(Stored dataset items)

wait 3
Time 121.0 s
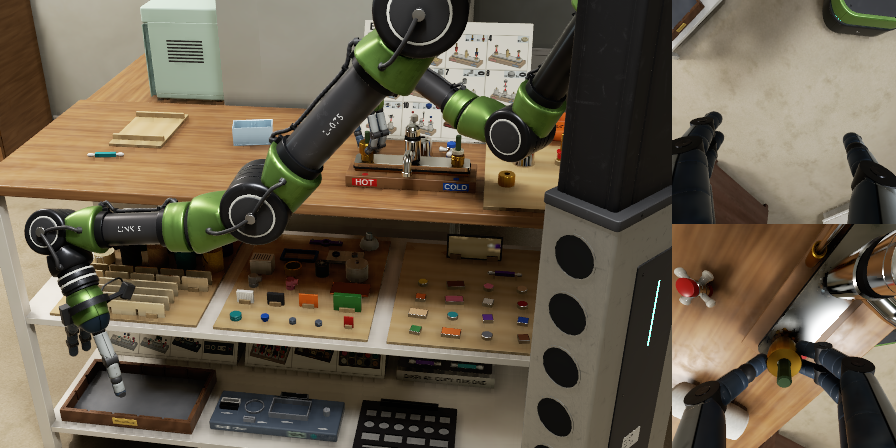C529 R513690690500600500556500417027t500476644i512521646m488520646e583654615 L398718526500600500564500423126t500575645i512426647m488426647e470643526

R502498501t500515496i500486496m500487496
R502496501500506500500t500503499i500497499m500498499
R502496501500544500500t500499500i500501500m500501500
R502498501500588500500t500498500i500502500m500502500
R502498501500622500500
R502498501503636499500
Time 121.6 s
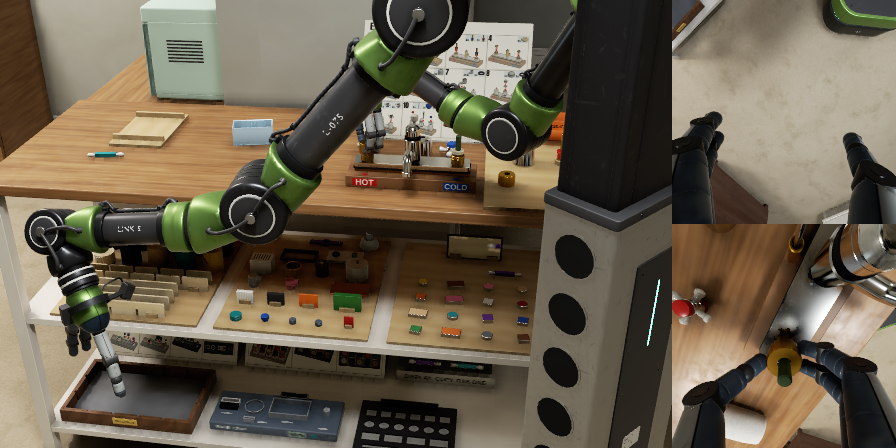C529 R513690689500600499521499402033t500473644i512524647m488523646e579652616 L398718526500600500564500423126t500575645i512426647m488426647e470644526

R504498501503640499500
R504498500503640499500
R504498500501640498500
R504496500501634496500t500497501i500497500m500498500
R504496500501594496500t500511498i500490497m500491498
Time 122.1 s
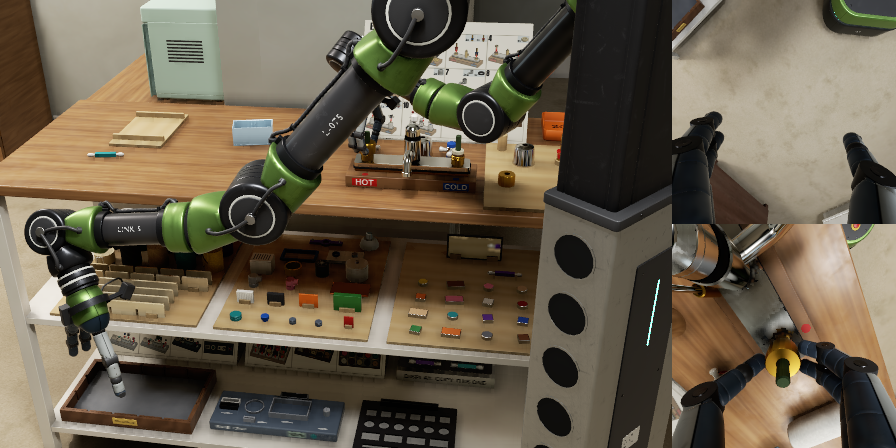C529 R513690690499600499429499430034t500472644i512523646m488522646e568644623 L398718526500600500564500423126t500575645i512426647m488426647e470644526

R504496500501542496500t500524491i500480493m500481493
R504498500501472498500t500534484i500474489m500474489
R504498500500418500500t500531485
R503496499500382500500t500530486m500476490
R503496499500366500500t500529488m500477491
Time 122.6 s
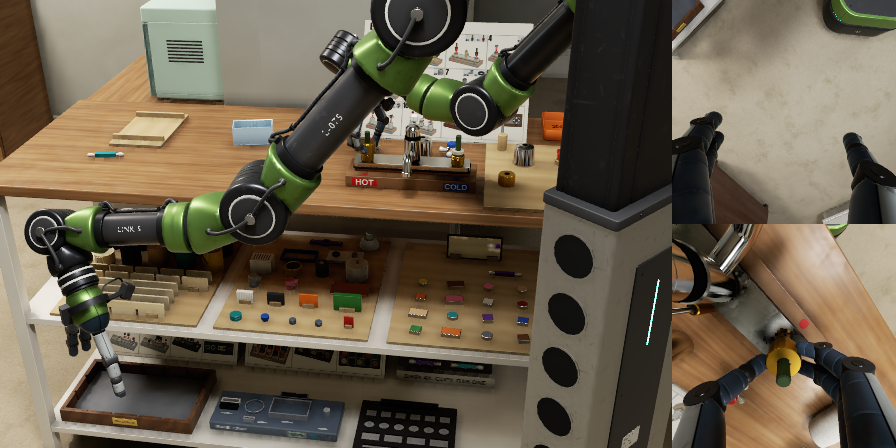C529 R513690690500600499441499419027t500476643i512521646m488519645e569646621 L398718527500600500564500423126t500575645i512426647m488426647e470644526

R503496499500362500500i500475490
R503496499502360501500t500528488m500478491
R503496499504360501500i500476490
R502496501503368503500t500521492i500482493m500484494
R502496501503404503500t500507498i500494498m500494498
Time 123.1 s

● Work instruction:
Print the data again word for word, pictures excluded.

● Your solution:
wait 3
Time 121.0 s
C529 R513690690500600500556500417027t500476644i512521646m488520646e583654615 L398718526500600500564500423126t500575645i512426647m488426647e470643526

R502498501t500515496i500486496m500487496
R502496501500506500500t500503499i500497499m500498499
R502496501500544500500t500499500i500501500m500501500
R502498501500588500500t500498500i500502500m500502500
R502498501500622500500
R502498501503636499500
Time 121.6 s
C529 R513690689500600499521499402033t500473644i512524647m488523646e579652616 L398718526500600500564500423126t500575645i512426647m488426647e470644526

R504498501503640499500
R504498500503640499500
R504498500501640498500
R504496500501634496500t500497501i500497500m500498500
R504496500501594496500t500511498i500490497m500491498
Time 122.1 s
C529 R513690690499600499429499430034t500472644i512523646m488522646e568644623 L398718526500600500564500423126t500575645i512426647m488426647e470644526

R504496500501542496500t500524491i500480493m500481493
R504498500501472498500t500534484i500474489m500474489
R504498500500418500500t500531485
R503496499500382500500t500530486m500476490
R503496499500366500500t500529488m500477491
Time 122.6 s
C529 R513690690500600499441499419027t500476643i512521646m488519645e569646621 L398718527500600500564500423126t500575645i512426647m488426647e470644526

R503496499500362500500i500475490
R503496499502360501500t500528488m500478491
R503496499504360501500i500476490
R502496501503368503500t500521492i500482493m500484494
R502496501503404503500t500507498i500494498m500494498
Time 123.1 s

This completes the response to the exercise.